Anyone interested in running a free local disaster recovery agent for RHEL and up the uptime.
Enterprise environments requiring hard and heavy security posture and compliance.
Security managers looking for a free compliance/reporting/audit tool.
By default it will check for few most common man made disaster scenarios, like stopped network/SSH, missing default route, bad permissions, etc. When found it will revert to defaults, i.e. restart network/SSH or restore previously known default route.
When set with 'dryrun=0' it will actively protect /etc, /usr/lib/systemd/ and /usr/lib64/security, by using local Git instance for every directory. It uses Git to revert any unauthorized change.
It will record terminal user session for debugging/accounting purposes.
All changes are committed with local Git instances and AIDE update is ran after EVERY exit from 'adminmode'.
A global Git instance is taking care of commit metadata for every machine in your inventory, so the management node should always know about the current state in the infrastructure.
This makes possible to revert settings for entire infrastructure in a safe and automated manner or just hunt for any unauthorized changes.
Adminmode allows ONLY ONE user/script/playbook at a time to be doing changes to a machine. No more stepping over toes.
GNU GPL v3 - see LICENSE for more details.
You can watch the demo at:
https://ibm.webex.com/ibm/ldr.php?RCID=370447dfd337cc651036af46684c0ae1
Enter with iPNngwP8
There are many ways you could contribute to this project:
First, I would like to hear your disaster stories, that happened to you or someone you know.
One of my favorites is dropping the database on the wrong server, standalone with no backups of course.
What I am looking for are easy wins, stuff that can be easily checked and fixed.
You can hardly protect against bad rm -rf without a proper backup...
Secondly, any good idea is taken into consideration, regarding approach, extensions and features or methodology.
Most importantly PLEASE do report all and any bugs, errors or weird stuff SCDRM might spit out.
Only you and your feedback can bring up SCDRM to a truly stable thing.
This has been tested working on RHEL 7/8/9 but still needs a proper test in Nk environment.
P.S. For those willing to read more, here we go in more detail.
While working with Nk RHEL infrastructure managed by CFEngine, which implementation was insufficient if you ask me, I've immediately started to write Ansible plays to deal with the infrastructure.
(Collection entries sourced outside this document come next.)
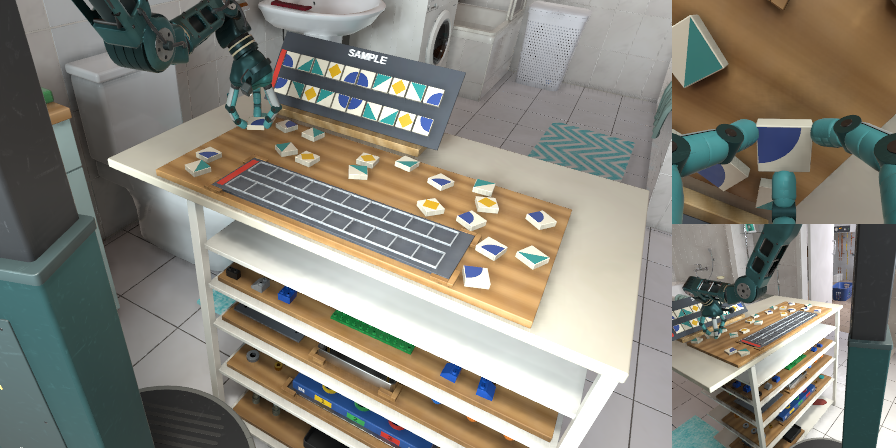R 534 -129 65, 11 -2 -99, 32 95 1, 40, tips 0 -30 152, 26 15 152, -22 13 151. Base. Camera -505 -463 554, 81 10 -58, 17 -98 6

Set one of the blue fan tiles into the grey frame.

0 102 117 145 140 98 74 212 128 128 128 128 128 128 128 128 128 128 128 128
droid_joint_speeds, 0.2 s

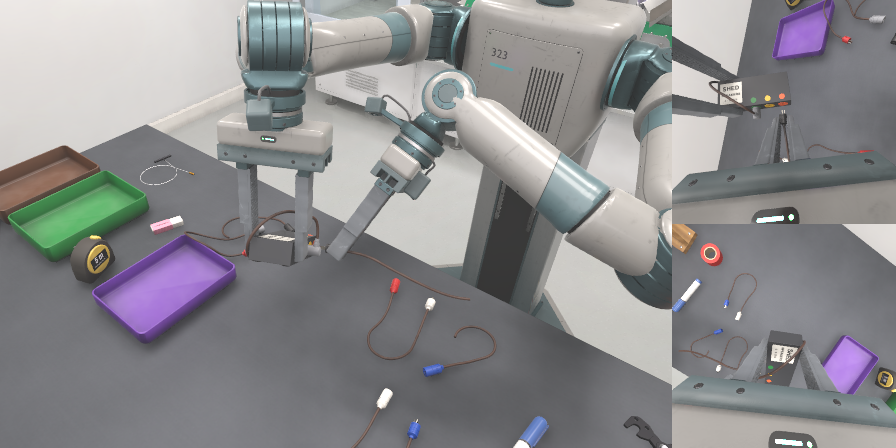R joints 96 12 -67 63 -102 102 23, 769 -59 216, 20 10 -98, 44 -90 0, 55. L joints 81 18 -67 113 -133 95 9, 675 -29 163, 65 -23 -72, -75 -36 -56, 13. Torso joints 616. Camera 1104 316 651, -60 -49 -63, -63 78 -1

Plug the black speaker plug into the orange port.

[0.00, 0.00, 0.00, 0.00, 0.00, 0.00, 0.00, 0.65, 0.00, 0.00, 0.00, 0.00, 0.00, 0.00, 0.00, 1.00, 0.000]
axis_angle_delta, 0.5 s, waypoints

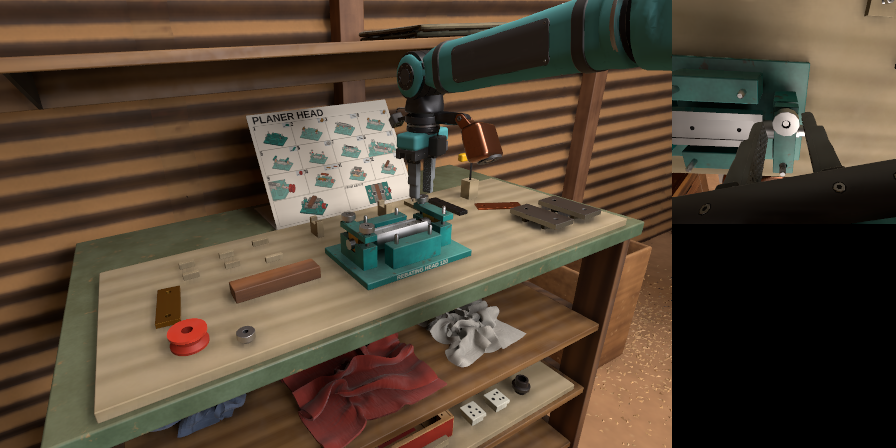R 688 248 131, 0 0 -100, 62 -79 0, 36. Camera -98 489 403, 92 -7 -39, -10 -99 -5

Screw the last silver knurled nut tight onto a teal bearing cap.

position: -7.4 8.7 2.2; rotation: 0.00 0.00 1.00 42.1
Been Ansible user for years and loving it, for multiple reasons.
Even after tunning the Ansible and playbooks to get the best performance, some things took longer than required.
Control node used had 12 vCPUs running Ansible 2.9.x with 12 forks and 96 serial using 'free' strategy over ten gigabit ethernet. This was my best working setup.
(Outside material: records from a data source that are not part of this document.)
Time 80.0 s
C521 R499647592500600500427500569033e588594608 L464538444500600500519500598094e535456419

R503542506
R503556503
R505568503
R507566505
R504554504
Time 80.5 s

For a big environmnt it is not always feasible to wait for a playbook running across Nk machines and reporting back.
When there is no callback available due to heavy segmentation and security posture, you can rely only on SSH.
Puppet or CFEngine, for example, run local agents to maintain configuration of huge fleets of machines in short timeframe.
That is why a local agent for Ansible was written.
This has been implemented in a simple manner using local Git to monitor for changes. Currently works ONLY for: /etc /usr/lib/systemd /usr/lib64/security.
Git is fast, stable, lightweight and a standard.
Working in environment with high employee fluctuation brings in extra challenges.
Having rookies running playbooks across Nk machines can result in disaster. I have personaly witnessed this several times.
People can do mistakes because they are: stressed, tired, sick, shortsighted, fat fingered, distracted, in a hurry, ignorant, mean, out of luck...
When a 'mistake' happens on Nk machines, it is usually a DISASTER. When there is no fast disaster recovery process established, this can easily turn into 'DISASTER FROM HELL'.
In order to protect against these scenarios, a collection of known disaster sanity checks are performed.
The idea is to (at least) keep system reachable over SSH.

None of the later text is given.